I was following me. How could I be learning the best information if I was only following me? And the even scarier thought:
What if I was learning wrong information? What if I could be learning more?
I use Twitter solely to learn business practices. I quickly realized that the people I was following were only teaching me the stuff I knew. What if there were better articles for SEO, PPC, digital? And what if I had to get out the “normal” circle to find it?
At that point, I decided Twitter would no longer be for connecting with friends, but as a specific learning tool. If I’m wasting time on Twitter, I will be on Twitter to learn.
I picked someone and followed everyone they followed.
I changed it up. I decided to unfollow everyone.
Then, I’d pick someone I respected in business and follow everyone they follow for 2-3 months. I don’t have many requirements except that they must have 5k followers, must not follow more than 500 , and must be known for being smart (I’m not going to follow the person who RTs many articles with 10k+ RTs from Search Engine Journal (or “Big name pub”).

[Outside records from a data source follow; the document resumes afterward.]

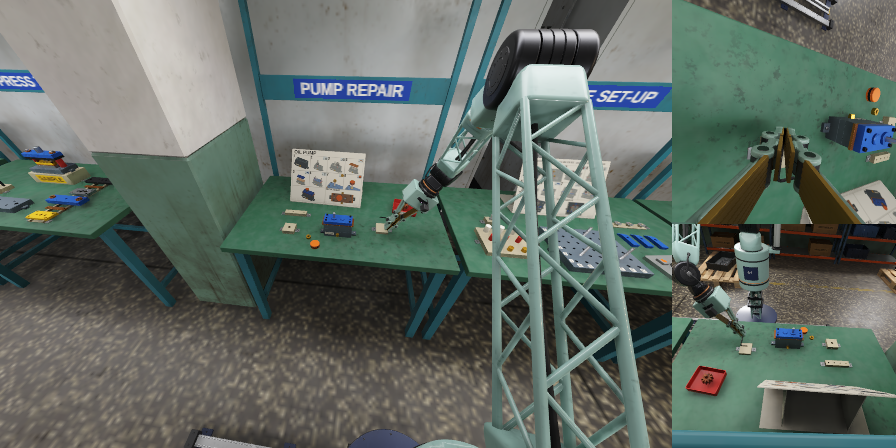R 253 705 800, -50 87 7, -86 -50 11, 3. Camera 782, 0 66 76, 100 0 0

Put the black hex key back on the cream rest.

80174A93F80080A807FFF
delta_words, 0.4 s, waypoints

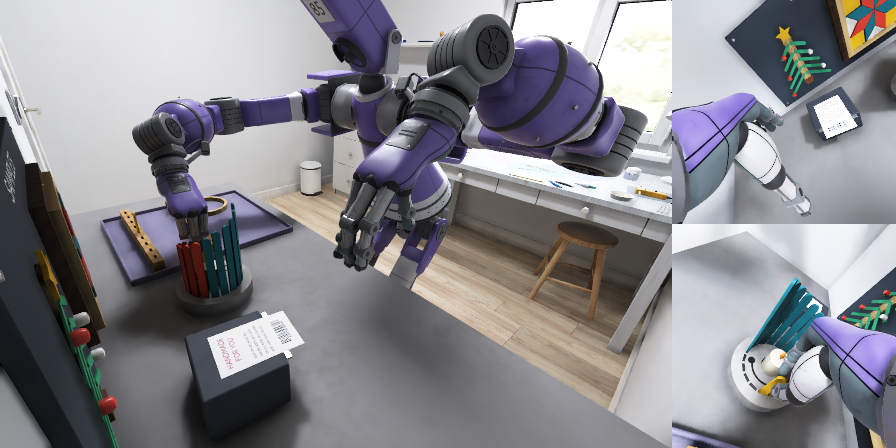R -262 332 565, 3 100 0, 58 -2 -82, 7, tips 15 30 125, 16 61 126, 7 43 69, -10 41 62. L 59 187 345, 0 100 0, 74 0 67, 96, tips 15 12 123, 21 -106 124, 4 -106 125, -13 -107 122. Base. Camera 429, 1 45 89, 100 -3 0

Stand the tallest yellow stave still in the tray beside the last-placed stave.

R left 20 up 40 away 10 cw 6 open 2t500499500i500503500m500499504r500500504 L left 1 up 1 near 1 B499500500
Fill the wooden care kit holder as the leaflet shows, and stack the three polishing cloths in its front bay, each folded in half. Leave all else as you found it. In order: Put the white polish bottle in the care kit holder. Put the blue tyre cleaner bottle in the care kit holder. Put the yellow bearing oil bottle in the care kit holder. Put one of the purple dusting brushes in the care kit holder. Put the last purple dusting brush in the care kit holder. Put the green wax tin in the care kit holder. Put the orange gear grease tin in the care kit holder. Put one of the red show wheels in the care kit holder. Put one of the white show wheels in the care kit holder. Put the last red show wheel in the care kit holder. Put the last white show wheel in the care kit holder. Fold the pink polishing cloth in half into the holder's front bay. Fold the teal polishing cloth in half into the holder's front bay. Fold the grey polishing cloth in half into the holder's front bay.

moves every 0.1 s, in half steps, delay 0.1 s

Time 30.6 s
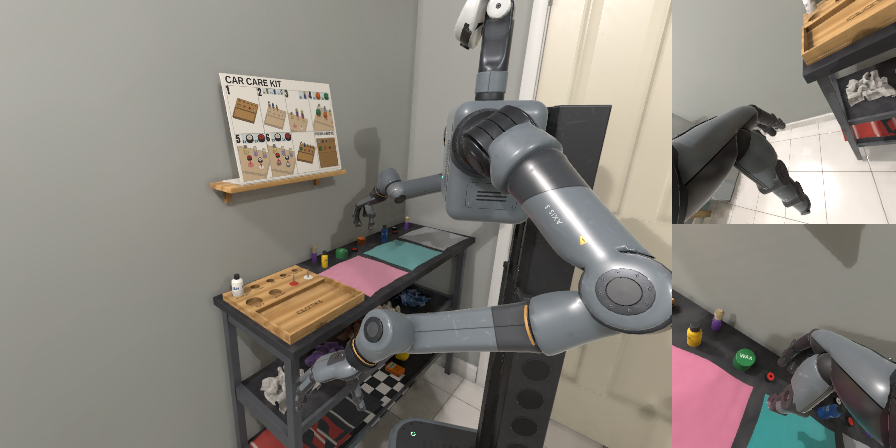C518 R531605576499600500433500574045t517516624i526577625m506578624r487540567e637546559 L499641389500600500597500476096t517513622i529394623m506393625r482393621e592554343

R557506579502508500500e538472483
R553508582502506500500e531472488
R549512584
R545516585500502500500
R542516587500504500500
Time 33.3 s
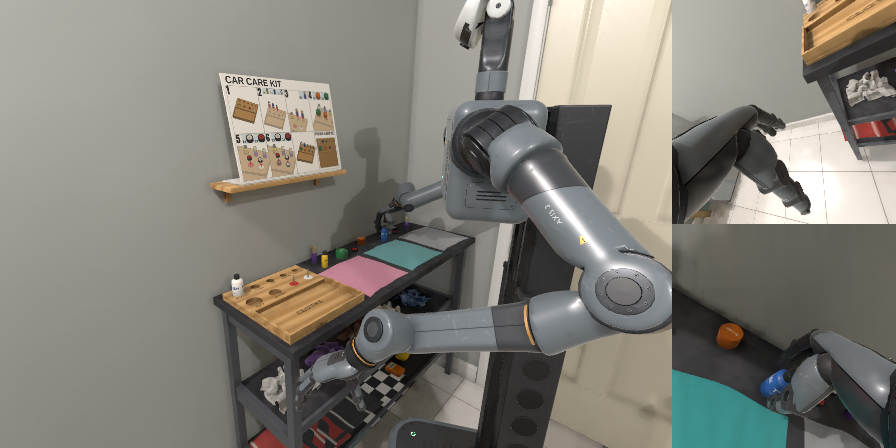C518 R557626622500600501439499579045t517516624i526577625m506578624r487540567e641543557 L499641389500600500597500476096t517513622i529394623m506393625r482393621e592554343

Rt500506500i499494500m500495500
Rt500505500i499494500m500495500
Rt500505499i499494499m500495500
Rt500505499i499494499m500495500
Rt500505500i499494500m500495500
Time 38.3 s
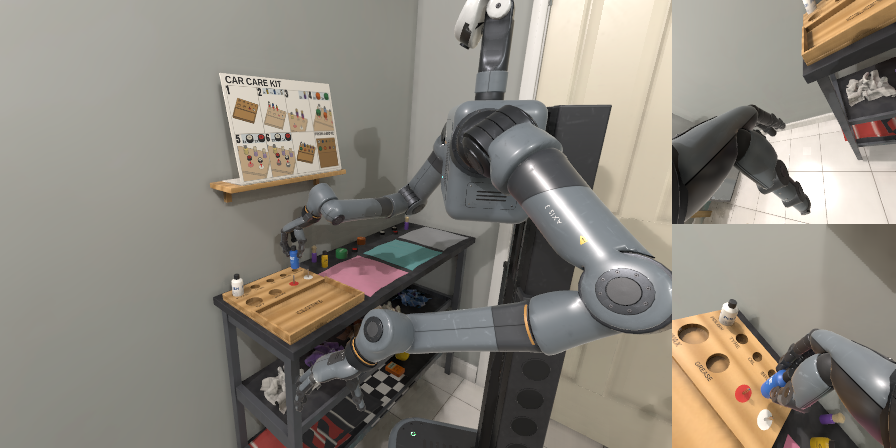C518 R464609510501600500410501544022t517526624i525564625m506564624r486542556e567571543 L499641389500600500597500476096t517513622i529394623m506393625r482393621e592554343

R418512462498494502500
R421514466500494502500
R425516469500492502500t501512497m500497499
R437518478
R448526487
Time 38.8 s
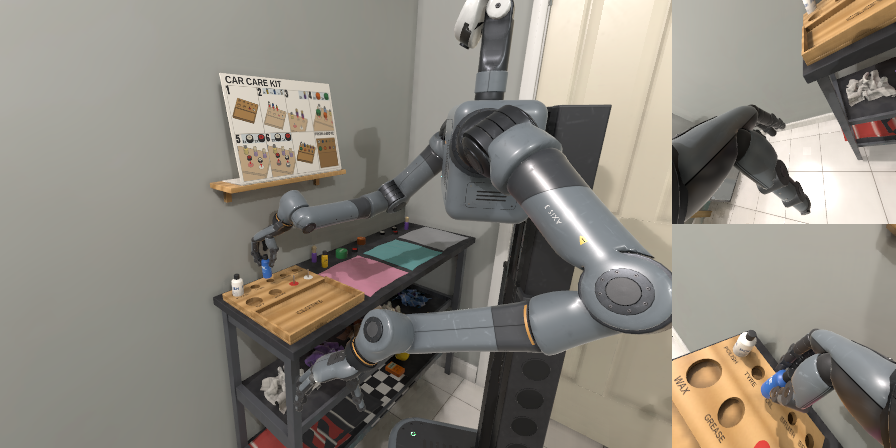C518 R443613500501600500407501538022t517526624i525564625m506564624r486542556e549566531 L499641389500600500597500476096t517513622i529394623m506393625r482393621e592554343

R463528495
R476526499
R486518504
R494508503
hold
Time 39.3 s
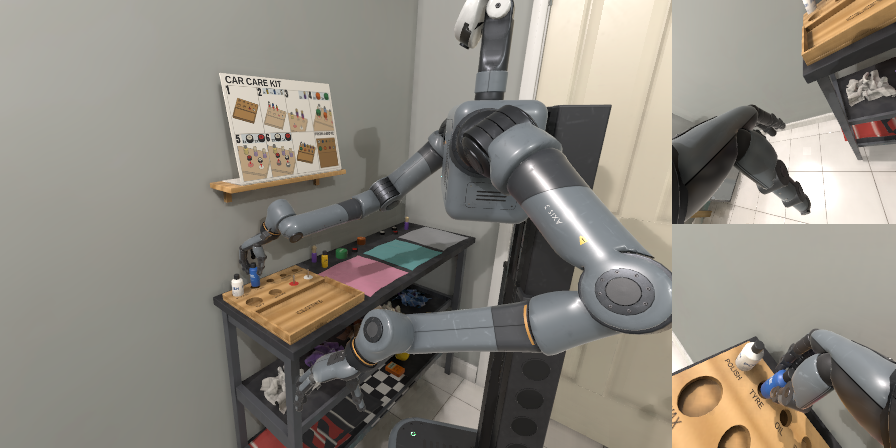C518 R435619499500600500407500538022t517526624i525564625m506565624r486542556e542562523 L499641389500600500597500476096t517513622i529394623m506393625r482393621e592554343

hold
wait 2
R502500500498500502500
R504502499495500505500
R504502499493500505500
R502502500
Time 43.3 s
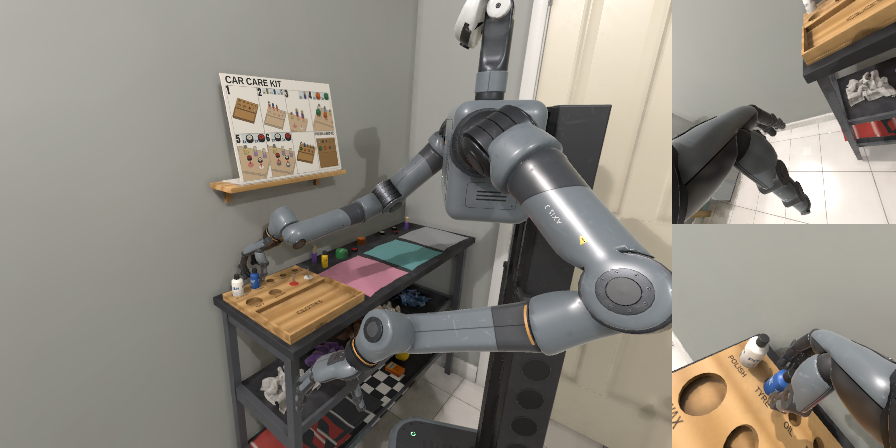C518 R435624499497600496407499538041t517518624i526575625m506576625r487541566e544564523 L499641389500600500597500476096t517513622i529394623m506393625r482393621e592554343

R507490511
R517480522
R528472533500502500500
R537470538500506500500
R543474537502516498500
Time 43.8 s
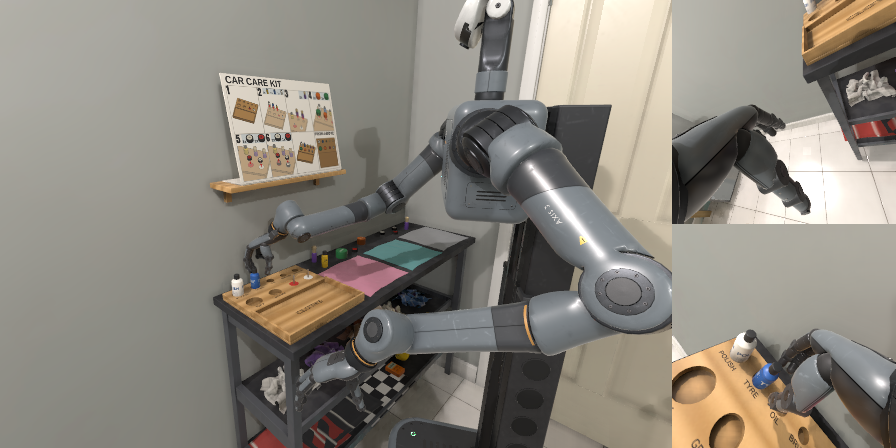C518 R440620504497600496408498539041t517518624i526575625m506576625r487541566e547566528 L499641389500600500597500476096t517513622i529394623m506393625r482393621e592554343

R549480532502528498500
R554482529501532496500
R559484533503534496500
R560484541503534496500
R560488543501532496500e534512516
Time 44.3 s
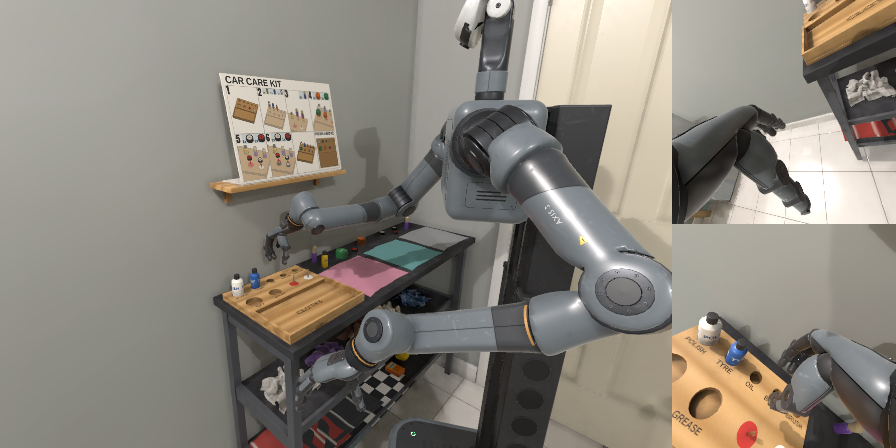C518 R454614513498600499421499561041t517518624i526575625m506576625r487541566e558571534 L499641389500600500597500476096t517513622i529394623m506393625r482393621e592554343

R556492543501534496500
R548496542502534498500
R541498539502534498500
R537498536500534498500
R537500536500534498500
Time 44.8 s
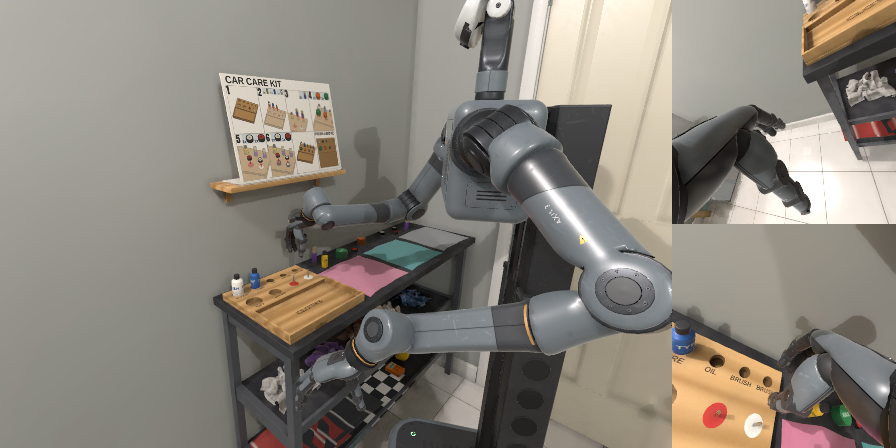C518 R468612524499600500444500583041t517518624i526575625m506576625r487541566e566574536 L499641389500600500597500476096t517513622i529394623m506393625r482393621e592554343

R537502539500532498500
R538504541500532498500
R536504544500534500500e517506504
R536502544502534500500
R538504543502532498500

I want to follow the person who finds the gems: those content pieces that teach you things you had no idea about).
Finally, they must work within marketing in some capacity.
I understand this strategy has it’s own pros and cons:
- I have the unique ability to learn what someone I respect is learning. I can learn all that Rand Fishkin or Wil Reynolds is learning on Twitter – perhaps before him. That’s handy, right?
- I can learn various disciplines within marketing. Let’s leave the SEO crowd behind and go hang out with some PPCers.
- This keeps me from randomly picking people to try and balance my followers.
- On Twitter, you miss most “replies” and only see one-off tweets. However, if you follow everyone someone else follows, you see the full story.
- The person I pick – they probably follow people just like them. However, if I pick someone completely different than myself, I am bound to learn more.
- They could follow people that are really annoying? Yep, but it’s all part of learning.
One catch: I’d only follow the business professionals [read the Bios] (avoiding their personal contacts).
With that in mind, I’ve done this three times. I’ve followed everyone Wil Reynolds (Founder, Seer Interactive) and Martin MacDonald (Head of SEO, Orbitz) follow. Currently following Stephanie Chang (Etsy).
What have I learned?
That I have a lot to learn. All are outstanding.
Wil uses Twitter to communicate. He is constantly engaging with users on Twitter (which I respect). I’ve learned tons on SEO, Paid, and Growth. Wil leads Seer (SEO, PPC, & Analytics company).
@elioverbey Holy #@$!, thank you. That is interesting. If you check who I’m following recently you’ll see where my heads at.
— Wil Reynolds (@wilreynolds) November 16, 2015
Apart from learning about work, Wil also reminds me to think outside of myself:
— Wil Reynolds (@wilreynolds) November 20, 2015
(Wil slept outside to raise money for homeless youth).
Martin MacDonald is a smart guy (I did catch him over the holidays when he was on a Twitter sabbatical).
@elioverbey Hey! – been off twitter over the holiday season, love the idea behind your experiment, Ive been quite picky with who I follow 😉
— Martin Macdonald (@searchmartin) January 4, 2016
With Martin, I quickly realized everyone in SEO /Internet Marketing follows the same people.. It’s great that there is such a tight circle, but also eye opening to see if we can learn from others.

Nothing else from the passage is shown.